Educational institutions
29. «Education can play an outstanding role in promoting the inculturation
of the Gospel» (Ecclesia in America, 71). Education brings the child
through adolescence to maturity. It begins within the family, which is always
the best context for education. Any pastoral approach to culture and any deep
evangelization relies heavily on education, and has the family as its
starting-point; Athe place where the education of the person primarily takes
place» (Ibid.).
But when families are beset by so many different problems, they cannot be
expected to cope alone. Hence the greater importance of educational
institutions. In many countries, the Church carries out her mission as an
educator and teacher by running nurseries or kindergartens, schools, colleges,
high schools, universities and research centres. These Catholic institutions
have the specific vocation of bringing Gospel values to the heart of culture.
In order to do this, those who are pastorally responsible for these
institutions must draw the substance of their educational projects from
Christ's message and from the teaching of the Church. However, to implement
their mission, such institutions depend largely on means that are often scarce.
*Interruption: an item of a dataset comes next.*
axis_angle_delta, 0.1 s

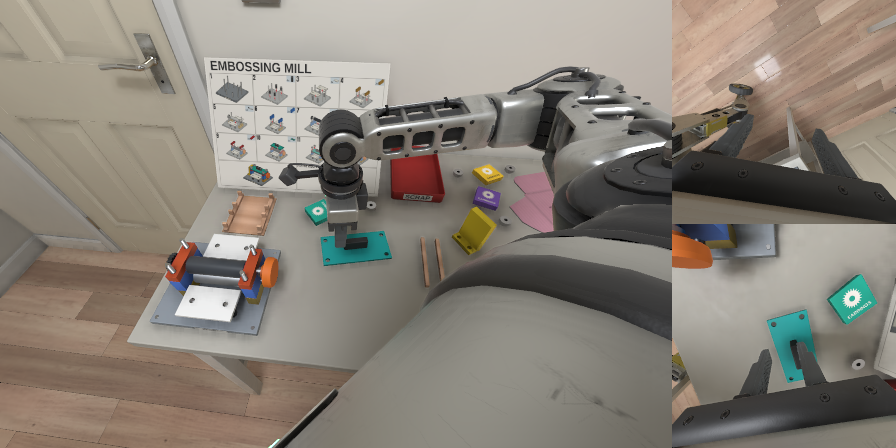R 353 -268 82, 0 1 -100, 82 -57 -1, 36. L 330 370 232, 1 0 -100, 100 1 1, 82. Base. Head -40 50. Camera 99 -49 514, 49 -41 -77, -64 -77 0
One must accept the facts of the matter in order to grasp the challenge: the
Church is obliged to dedicate a considerable part of its human and financial
resources to education so as to respond to the mission it received from Christ,
to proclaim the Gospel. In all cases, one need remains: that of associating a
concern for deep human and Christian formation with that of providing serious
academic formation.(23) For the multitude of young people who attend
educational institutions throughout the world can frequently, despite the
efforts and the competence of teachers, be fully educated but partially
deculturated.
In the broader picture of a pastoral approach to culture and with a view to
providing students with the specific formation which they have a right to
expect, Catholic universities, colleges and research centres should take care
to ensure a fruitful encounter between the Gospel and the different cultural
expressions. These institutions can contribute in an original and irreplaceable
way to a genuine formation in cultural values, which is an ideal basis for the
symbiosis between faith and the intellectual life. In this respect, it is
recommended that special attention be given to the teaching of philosophy,
history and literature as they are essential elements for the encounter between
the faith and the different cultures.
The presence of the Church in the university and in university
culture,(24) together with those practical initiatives which make this
presence effective, demand rigorous discernment and unstinting efforts to
promote a new Christian culture, one which is enriched by the best achievements
in every field of university activity.
Priests, men and women religious, and well-prepared lay people are urgently
needed in this task of human and Christian formation. Their joint efforts will
allow Catholic educational institutions to bring their influence to bear on the
production of educational material, as well as on teachers themselves
(professionals of culture). They can also help spread a Christian model of
relationships between teachers and pupils, at the heart of a genuine
educational community. Forming minds and consciences is one of the principal
goals of a pastoral approach to culture.
30. Schools are, by definition, places of cultural initiation and in
certain countries, for many centuries, places where a culture forged by
Christianity is transmitted. While Areligious instruction» is allowed in
schools in many countries, this is not the case everywhere. But, in both
situations, we are faced with the same basic question: the relationship between
religious education and catechesis. There is reasonable concern that those
whose job it is to teach obligatory Areligion» classes will, in reality, have
to restrict them to basic religious education. It seems inevitable that, with
ever fewer young people having access to catechesis worthy of the name, and
without support from elsewhere, religious culture among the younger generations
will soon collapse. Hence the urgent need to re-think the relationship between
religious education and catechesis, and the need to find a new way of relating
the need for exact and impartial information C which is in danger of vanishing
C to the overriding importance of witness. Schools and parishes need to
complement each other in this area. Choosing teachers who can link these two
areas more clearly is indispensable if this demanding but promising pastoral
challenge is to be met successfully.